Après la genèse des dispositions, Gille Badet, juriste béninois a indiqué que le législateur a déjà fait en sorte que la femme ne soit pas lésée. « L’article 26 de la constitution parle de l’égalité des sexes, le nouveau code électoral accorde d’office 24 sièges sur 109 aux femmes à l’Assemblée nationale », a précisé le Secrétaire général de l’Association Béninoise de Droit Constitutionnel (ABDC).

Un argument pour montrer que la loi n’admet pas la discrimination de l’un ou l’autre des sexes. « Tous sont protégés par la loi mais le problème, c’est que les femmes doivent s’imposer elles-mêmes », a-t-il exhorté.

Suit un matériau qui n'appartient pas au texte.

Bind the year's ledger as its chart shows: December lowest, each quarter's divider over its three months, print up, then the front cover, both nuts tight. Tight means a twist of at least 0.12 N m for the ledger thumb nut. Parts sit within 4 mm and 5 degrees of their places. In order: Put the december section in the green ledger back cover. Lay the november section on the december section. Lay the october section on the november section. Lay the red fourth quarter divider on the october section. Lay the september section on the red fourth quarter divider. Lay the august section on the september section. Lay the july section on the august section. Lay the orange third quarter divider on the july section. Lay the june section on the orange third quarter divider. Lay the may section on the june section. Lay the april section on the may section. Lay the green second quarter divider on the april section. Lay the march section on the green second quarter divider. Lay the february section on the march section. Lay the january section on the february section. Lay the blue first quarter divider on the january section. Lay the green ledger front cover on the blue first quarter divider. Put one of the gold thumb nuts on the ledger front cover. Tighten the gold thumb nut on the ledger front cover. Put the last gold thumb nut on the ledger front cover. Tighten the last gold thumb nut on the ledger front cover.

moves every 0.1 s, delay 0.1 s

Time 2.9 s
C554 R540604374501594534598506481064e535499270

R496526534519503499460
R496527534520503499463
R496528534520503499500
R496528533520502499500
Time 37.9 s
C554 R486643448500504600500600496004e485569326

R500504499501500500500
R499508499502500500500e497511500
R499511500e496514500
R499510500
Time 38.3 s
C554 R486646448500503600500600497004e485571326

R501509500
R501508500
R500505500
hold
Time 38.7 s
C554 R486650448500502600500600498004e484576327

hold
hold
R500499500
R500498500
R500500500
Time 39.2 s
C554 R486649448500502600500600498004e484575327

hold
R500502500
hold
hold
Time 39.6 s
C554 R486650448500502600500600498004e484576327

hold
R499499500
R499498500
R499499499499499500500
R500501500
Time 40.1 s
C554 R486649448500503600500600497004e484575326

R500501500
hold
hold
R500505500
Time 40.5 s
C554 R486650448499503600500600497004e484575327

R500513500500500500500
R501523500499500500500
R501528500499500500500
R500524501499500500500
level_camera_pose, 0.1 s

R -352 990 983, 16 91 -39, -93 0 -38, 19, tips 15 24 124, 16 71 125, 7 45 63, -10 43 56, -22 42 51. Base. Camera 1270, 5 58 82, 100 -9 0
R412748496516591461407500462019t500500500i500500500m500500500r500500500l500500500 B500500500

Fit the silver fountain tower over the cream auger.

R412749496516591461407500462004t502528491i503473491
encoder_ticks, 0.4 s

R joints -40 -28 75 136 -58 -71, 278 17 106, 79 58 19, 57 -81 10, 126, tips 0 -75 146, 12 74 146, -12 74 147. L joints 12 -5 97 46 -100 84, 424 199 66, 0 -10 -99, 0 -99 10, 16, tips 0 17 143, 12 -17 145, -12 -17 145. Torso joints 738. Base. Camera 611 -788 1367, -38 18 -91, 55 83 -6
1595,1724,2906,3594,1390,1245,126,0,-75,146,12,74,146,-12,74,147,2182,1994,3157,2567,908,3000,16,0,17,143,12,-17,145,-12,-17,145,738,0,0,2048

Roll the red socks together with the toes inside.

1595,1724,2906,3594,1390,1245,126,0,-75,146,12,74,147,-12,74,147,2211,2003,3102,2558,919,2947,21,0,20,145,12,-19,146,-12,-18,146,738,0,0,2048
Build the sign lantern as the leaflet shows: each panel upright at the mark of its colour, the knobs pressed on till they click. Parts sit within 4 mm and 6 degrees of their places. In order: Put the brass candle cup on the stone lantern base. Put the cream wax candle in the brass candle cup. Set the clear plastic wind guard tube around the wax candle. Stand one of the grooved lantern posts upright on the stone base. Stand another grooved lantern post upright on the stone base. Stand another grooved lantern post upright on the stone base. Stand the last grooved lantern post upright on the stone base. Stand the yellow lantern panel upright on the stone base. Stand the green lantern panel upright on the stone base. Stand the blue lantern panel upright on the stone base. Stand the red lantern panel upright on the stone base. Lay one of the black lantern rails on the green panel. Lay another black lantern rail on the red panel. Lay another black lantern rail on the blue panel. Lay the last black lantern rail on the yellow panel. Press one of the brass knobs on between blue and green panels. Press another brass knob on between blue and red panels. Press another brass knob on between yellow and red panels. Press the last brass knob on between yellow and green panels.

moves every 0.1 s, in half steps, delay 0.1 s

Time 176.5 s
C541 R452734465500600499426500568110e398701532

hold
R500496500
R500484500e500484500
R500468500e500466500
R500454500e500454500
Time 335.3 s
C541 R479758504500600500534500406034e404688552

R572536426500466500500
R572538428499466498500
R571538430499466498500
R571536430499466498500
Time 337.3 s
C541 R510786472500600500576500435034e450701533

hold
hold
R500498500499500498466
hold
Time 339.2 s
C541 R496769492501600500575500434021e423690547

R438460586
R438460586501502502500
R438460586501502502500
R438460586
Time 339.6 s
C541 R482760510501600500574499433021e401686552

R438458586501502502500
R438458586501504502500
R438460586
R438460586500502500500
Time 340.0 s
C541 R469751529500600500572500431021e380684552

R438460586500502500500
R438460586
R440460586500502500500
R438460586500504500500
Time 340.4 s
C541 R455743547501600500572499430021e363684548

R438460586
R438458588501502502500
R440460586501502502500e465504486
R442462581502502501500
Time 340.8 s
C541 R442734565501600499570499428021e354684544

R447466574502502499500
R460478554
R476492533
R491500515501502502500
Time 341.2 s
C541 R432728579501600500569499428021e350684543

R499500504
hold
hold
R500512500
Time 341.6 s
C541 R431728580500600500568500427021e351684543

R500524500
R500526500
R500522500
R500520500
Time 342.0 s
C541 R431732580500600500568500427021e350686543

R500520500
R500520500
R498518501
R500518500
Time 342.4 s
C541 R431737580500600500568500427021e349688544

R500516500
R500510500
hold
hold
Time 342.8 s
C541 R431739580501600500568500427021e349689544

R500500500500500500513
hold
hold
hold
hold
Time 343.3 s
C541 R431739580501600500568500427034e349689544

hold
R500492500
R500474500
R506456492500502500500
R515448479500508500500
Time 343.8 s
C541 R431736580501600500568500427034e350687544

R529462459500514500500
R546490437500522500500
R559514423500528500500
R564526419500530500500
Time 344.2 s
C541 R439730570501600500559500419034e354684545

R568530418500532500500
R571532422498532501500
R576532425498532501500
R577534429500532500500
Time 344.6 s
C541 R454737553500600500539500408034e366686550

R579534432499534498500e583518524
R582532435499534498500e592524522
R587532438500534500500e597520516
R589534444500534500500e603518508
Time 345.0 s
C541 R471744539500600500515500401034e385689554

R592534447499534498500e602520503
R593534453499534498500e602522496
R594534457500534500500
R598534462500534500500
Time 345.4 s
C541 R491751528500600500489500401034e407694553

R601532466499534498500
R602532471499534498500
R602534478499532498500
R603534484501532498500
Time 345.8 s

« Il faut d’abord saisir cette perche et se battre par la suite pour mieux se faire représenter », c’est ce que pense Mariama Baba Moussa. Elle estime que la discrimination positive et le quota sont « une chance » pour les femmes. Imane El Yakoubi, une autre parlementaire marocaine a une autre lecture de la question.

Selon elle, c’est « réducteur » de parler du quota pour les femmes. « Les femmes méritent plus », a-t-elle revendiqué. La représentativité, poursuit la députée, c’est « être ou ne pas être ». C’est pourquoi elle a invité toutes les femmes à lutter encore et encore pour mériter leur place.

Quid du projet « Engageons-nous ! »

Photo de famille des participantes

En partenariat avec plusieurs fondations européennes et africaines et le cofinancement de l’Union européenne (UE), la fondation Konrad Adenauer Stiftung (KAS) a initié le projet « Engageons-nous ! Pour plus de femmes en politique au Bénin et au Maroc ».

Le projet a pour objectif principal d’amener les partis politiques à faciliter aux jeunes femmes membres de jouer un rôle actif et d’avoir une influence accrue au sein des partis politiques au Maroc et au Bénin.

Dans le cadre de la mise en œuvre de ce projet, un réseau multipartite est organisé. Il vise à promouvoir le dialogue multipartite qui favorisera l’émergence d’approches et de positions communes sur les questions de politique et de réforme du renforcement du rôle des femmes au sein des partis politiques.

Des femmes politiques du Maroc (une délégation de 15 personnes)  ont partagé leurs expériences avec les Béninoises et Béninois sur l’introduction du quota. Elles ont échangé sur les mécanismes déployés pour une meilleure représentativité des femmes en politiques.